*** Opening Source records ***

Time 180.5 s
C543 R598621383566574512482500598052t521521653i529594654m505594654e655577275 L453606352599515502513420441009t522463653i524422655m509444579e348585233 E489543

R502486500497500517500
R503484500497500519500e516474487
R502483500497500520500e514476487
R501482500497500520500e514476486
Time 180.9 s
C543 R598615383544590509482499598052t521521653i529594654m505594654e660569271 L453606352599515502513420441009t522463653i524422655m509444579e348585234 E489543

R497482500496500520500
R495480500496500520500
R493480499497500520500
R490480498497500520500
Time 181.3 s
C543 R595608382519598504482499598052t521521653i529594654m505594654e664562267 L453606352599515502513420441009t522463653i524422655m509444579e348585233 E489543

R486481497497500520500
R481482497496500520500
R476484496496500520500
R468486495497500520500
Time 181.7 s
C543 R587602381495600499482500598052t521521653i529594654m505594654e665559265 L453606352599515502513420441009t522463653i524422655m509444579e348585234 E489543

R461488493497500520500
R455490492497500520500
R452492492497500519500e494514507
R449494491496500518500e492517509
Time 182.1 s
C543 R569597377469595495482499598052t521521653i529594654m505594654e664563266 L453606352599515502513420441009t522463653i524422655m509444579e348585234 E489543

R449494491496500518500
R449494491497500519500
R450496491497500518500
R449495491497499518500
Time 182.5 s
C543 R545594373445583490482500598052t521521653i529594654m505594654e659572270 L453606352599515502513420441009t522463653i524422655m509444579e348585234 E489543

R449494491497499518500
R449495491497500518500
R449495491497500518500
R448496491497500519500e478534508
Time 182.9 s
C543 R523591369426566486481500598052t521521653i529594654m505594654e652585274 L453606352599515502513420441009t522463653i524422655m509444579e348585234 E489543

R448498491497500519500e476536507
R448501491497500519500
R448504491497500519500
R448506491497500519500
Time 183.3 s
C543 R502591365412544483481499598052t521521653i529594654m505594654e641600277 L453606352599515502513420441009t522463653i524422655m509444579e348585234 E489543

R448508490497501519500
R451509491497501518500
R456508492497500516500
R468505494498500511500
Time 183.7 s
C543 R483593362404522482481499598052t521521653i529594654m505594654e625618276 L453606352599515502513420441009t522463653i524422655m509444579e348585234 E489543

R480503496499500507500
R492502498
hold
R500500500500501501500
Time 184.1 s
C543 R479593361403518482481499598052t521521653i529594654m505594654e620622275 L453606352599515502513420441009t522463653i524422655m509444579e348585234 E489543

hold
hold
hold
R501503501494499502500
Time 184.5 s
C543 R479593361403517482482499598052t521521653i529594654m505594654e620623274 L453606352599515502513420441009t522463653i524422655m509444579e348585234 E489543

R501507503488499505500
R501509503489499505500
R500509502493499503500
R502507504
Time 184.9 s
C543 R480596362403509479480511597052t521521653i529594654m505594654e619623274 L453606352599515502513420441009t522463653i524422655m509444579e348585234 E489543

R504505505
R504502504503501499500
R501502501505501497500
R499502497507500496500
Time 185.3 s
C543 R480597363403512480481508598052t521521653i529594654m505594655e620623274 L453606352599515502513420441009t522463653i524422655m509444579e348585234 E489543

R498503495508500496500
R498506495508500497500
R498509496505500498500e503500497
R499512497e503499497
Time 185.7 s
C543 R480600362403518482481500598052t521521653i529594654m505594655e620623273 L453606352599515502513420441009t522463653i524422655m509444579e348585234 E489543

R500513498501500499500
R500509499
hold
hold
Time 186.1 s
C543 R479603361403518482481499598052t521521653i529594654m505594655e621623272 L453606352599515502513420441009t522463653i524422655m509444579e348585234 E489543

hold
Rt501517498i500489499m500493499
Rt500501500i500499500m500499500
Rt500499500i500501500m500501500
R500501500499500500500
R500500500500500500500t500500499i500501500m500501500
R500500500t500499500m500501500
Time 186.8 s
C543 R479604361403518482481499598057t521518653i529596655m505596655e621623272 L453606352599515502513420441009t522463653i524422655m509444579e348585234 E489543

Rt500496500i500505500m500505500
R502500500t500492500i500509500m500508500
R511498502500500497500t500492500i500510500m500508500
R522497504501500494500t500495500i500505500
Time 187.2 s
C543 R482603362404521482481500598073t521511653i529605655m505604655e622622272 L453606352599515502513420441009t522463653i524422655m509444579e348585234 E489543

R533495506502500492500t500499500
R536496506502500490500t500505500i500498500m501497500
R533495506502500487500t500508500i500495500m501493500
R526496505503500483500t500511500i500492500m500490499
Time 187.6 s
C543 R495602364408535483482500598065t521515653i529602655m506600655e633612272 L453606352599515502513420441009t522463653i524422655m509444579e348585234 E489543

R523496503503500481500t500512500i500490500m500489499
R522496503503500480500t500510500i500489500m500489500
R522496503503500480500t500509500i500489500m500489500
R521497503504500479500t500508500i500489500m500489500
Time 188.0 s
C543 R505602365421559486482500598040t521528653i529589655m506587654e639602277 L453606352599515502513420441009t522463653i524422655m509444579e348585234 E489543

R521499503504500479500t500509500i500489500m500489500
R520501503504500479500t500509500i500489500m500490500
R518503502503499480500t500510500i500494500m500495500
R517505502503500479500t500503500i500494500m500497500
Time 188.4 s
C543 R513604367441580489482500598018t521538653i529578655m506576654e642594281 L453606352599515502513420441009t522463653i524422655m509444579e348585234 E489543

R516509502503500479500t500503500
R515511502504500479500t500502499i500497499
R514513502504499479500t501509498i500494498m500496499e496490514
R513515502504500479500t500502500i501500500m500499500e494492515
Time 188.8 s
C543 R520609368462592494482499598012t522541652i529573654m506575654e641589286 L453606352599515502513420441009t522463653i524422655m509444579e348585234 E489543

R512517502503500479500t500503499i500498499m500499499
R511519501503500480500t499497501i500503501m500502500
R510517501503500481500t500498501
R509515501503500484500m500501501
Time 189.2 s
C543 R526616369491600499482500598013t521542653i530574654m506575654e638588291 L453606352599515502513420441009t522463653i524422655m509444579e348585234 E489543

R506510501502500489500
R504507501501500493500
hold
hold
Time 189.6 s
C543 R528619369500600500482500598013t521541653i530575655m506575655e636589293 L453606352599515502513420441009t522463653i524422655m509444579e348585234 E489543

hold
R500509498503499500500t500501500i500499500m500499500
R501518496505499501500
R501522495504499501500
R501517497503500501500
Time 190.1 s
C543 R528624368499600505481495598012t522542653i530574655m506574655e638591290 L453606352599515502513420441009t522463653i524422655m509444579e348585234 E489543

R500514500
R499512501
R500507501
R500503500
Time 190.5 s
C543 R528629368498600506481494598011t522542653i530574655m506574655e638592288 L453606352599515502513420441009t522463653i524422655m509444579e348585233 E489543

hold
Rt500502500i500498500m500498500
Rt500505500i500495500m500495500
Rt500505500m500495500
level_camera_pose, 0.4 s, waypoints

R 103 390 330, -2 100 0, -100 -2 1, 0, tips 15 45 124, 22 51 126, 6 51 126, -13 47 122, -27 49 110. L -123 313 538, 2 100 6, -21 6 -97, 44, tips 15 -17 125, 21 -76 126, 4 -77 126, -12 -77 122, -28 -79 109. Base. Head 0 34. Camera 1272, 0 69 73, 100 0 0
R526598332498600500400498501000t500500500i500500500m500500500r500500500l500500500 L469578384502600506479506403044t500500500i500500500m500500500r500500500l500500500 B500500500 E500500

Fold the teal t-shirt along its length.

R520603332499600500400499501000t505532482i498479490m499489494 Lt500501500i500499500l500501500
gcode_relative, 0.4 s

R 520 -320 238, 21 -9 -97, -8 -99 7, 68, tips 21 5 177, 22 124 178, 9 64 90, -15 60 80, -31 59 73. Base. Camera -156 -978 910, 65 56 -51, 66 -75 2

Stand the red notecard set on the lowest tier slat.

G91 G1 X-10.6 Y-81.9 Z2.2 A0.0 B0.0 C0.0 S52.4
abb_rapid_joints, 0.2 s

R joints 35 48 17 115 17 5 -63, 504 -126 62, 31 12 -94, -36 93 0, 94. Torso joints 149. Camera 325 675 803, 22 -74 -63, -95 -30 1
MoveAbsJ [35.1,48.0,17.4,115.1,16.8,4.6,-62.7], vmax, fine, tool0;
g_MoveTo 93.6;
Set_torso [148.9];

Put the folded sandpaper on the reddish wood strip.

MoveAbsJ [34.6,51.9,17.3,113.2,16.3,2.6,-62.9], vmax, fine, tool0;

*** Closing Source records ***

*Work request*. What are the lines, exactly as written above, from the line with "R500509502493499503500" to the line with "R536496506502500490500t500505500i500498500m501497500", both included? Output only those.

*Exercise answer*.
R500509502493499503500
R502507504
Time 184.9 s
C543 R480596362403509479480511597052t521521653i529594654m505594654e619623274 L453606352599515502513420441009t522463653i524422655m509444579e348585234 E489543

R504505505
R504502504503501499500
R501502501505501497500
R499502497507500496500
Time 185.3 s
C543 R480597363403512480481508598052t521521653i529594654m505594655e620623274 L453606352599515502513420441009t522463653i524422655m509444579e348585234 E489543

R498503495508500496500
R498506495508500497500
R498509496505500498500e503500497
R499512497e503499497
Time 185.7 s
C543 R480600362403518482481500598052t521521653i529594654m505594655e620623273 L453606352599515502513420441009t522463653i524422655m509444579e348585234 E489543

R500513498501500499500
R500509499
hold
hold
Time 186.1 s
C543 R479603361403518482481499598052t521521653i529594654m505594655e621623272 L453606352599515502513420441009t522463653i524422655m509444579e348585234 E489543

hold
Rt501517498i500489499m500493499
Rt500501500i500499500m500499500
Rt500499500i500501500m500501500
R500501500499500500500
R500500500500500500500t500500499i500501500m500501500
R500500500t500499500m500501500
Time 186.8 s
C543 R479604361403518482481499598057t521518653i529596655m505596655e621623272 L453606352599515502513420441009t522463653i524422655m509444579e348585234 E489543

Rt500496500i500505500m500505500
R502500500t500492500i500509500m500508500
R511498502500500497500t500492500i500510500m500508500
R522497504501500494500t500495500i500505500
Time 187.2 s
C543 R482603362404521482481500598073t521511653i529605655m505604655e622622272 L453606352599515502513420441009t522463653i524422655m509444579e348585234 E489543

R533495506502500492500t500499500
R536496506502500490500t500505500i500498500m501497500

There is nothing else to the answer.